Est-ce que, malgré les grandes ressemblances, les quelques différences relevées invalideraient l’application des normes documentaires aux fonds d’archives quant à l’indexation par sujet ? Le rapport sur l’indexation par sujet en archivistique du BCA indique clairement que :

Pour qu’un système d’accès sujet fonctionne efficacement dans un contexte archivistique, il faut que sa conception prenne en considération ces trois principes : le respect des fonds constitue la base de l’organisation et du classement des documents d’archives, la description doit refléter les niveaux de classement et la description procède du général au particulier.

BCA 1992, 31

Ces trois principes archivistiques sont absents des normes pour l’indexation que nous avons examinées et qui ont été rédigées dans une perspective documentaire large. Ils sont rattachés au classement et à la description archivistiques. Or, nous pouvons nous demander si, pour l’efficacité de l’indexation et l’ouverture à l’accès le plus universel possible, il est pertinent de les appliquer à l’indexation (par sujet). En effet, l’indexation a pour « but pratique [de] retrouver rapidement de l’information » (Weinberg 2009, 2287, notre traduction). Une fois l’information retrouvée selon des principes documentaires généraux, l’usager pourrait alors, si besoin est, l’interpréter en fonction des traditions de l’archivistique, c’est-à-dire en préservant le contexte de création, essentiellement par le principe de respect des fonds (unité de traitement), le principe du général au particulier et la classification par activités et fonctions.

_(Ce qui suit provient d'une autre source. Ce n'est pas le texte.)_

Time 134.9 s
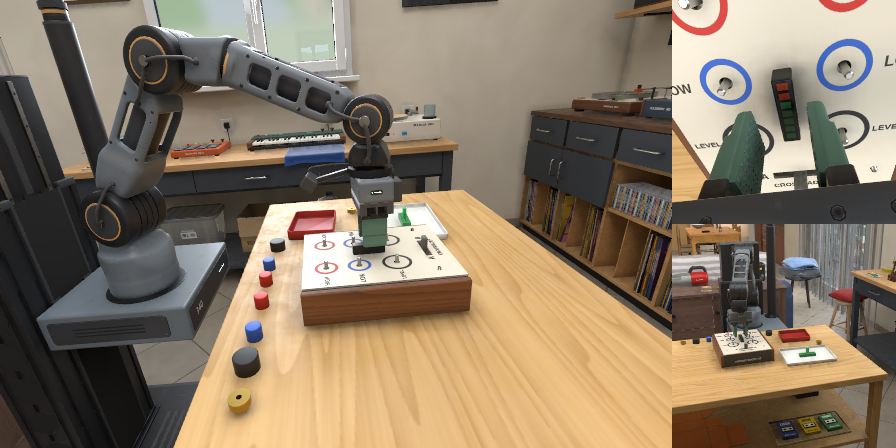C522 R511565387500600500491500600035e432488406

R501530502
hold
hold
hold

Quelles que soient les lignes directrices choisies par un archiviste et son service d’archives, l’indexation par sujet nous paraît non plus accessoire mais essentielle à l’accessibilité des archives. Elle revêt une importance toute particulière en archivistique, car le principe de constitution des unités de traitement et le principe de division logique de la classification ne sont pas thématiques. Si la tradition a remis en cause l’indexation par sujet des archives, le comportement des usagers montre qu’ils réclament des outils leur permettant de chercher par thématique. La déclaration universelle sur les archives le stipule : « L’accès le plus large aux archives doit être maintenu et encouragé. » (Conseil international des archives 2010) De même, le code d’éthique de la profession recommande que « [l]es archivistes facilitent l’accès aux archives du plus grand nombre possible d’utilisateurs » (Conseil international des archives 1996, point 6). Il fait alors partie de la mission de l’archiviste de se mettre au service des usagers des archives en satisfaisant leur besoin d’accès par sujet.